Dancer/writer Judith Brin Ingber remembers the advice she received from Merce Cunningham. It was the 1960s, and she was thrilled to be in the modern dance pioneer's class, but the usual routine of standing behind the instructor to learn movement just wasn't working with him. Cunningham kept changing directions, and soon he was dancing directly toward his wide-eyed student. "Use your wits," he said, passing her by.

Simple words, but don't be fooled. Cunningham, who died at age 90 in 2009, was a master of complexity. His deft use of chance methods dictated movement phrases in his 150-plus works. Musical and visual contributions by the likes of John Cage and Robert Rauschenberg were developed independent of the dancing, only to be revealed at dress rehearsal or on opening night. Story lines were nonexistent. Sound scores were whimsical or an aural assault.

"Part of his point was to make you as the audience member take responsibility for what you brought to it," said Leigh Dillard, chair of the theater department at the College of St. Benedict and St. John's University. "Other choreographers want you to see things a certain way. Merce was pretty open-ended."

The Merce Cunningham Dance Company (MCDC) will visit the Walker Art Center this weekend. While the choreographer's place in dance history is assured, even those most familiar with his work -- including four Minnesota women who spoke with us for this story -- will be reminded of how it both delights and confounds. Cunningham, after all, was no stranger to standing ovations -- and walkouts -- during his 70-year career.

What was interesting to him

"Nothing else looks like what he does. I really think Cunningham's an acquired taste," said Twin Cities arts writer Linda Shapiro. In the 1980s, she and Dillard ran New Dance Ensemble, a troupe influenced by Cunningham.

"I didn't love all his pieces the same," said longtime friend and MCDC board member Sage Cowles, who first viewed Cunningham's choreography in 1944. "I was just eager to see it because I knew I'd be seeing a mind at work. He'd show me what was interesting to him at the time."

Cunningham's creative process relied on keen observation. "He went at his work full of curiosity about how people move, how animals move. That interested him until the day he died," said Cowles.

Shapiro experienced this almost anthropological fascination while at his New York studio more than 40 years ago. "There was a period in the class when he was staring at me, really staring, I never felt so stared at," she said.

Seeing the whole

His movement style was dynamic, but not in a traditional sense. There were no grand leaps or acrobatic lifts. Ballet technique applied, but Cunningham often shifted around the body's orientation.

His pieces can be viewed from any angle, but so much is happening it can be difficult to take it all in. "When students ask, I tell them don't worry about seeing the whole," said Dillard. "People don't know what to do with that much freedom."

Some describe Cunningham's work as cerebral, in part due to his reliance on chance in dance-making. But look no further than 1958's "Antic Meet" in the Walker show to see his humor. Choreographic tools were meant to further, not limit, innovation.

"He was not an improviser. In his mind he arranged the movement and patterns. That was why he turned to the computer. He didn't want to be stuck with the limitations of his own capacity," said Cowles, referring to the DanceForms software Cunningham helped to develop.

This weekend's program (which includes 1968's "RainForest" and 1998's "Pond Way") will be one of MCDC's last before ceasing operations.
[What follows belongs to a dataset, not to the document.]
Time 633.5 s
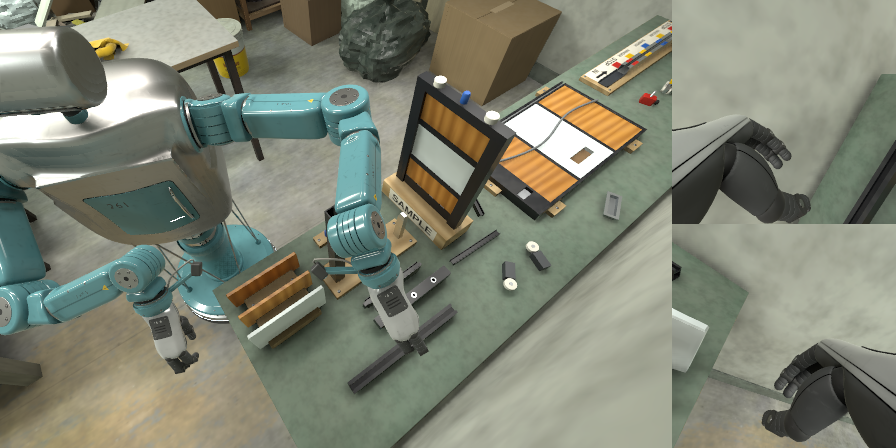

A plan is underway to protect Cunningham's legacy through licensing arrangements and digital "dance capsules" documenting his works. The Walker is part of this process with its recent acquisition of set pieces and costumes that will go on display beginning this week.

Still, Cunningham's technique is not readily transferable; it takes time to absorb into the body. Cowles, Dillard, Ingber and Shapiro note this challenge but all promote preservation. "It matters who has given us road maps, it matters to discover where we've been," said Ingber. "We'll never have Cunningham's company again, but we can know about it and be inspired by it and we can watch something new evolve."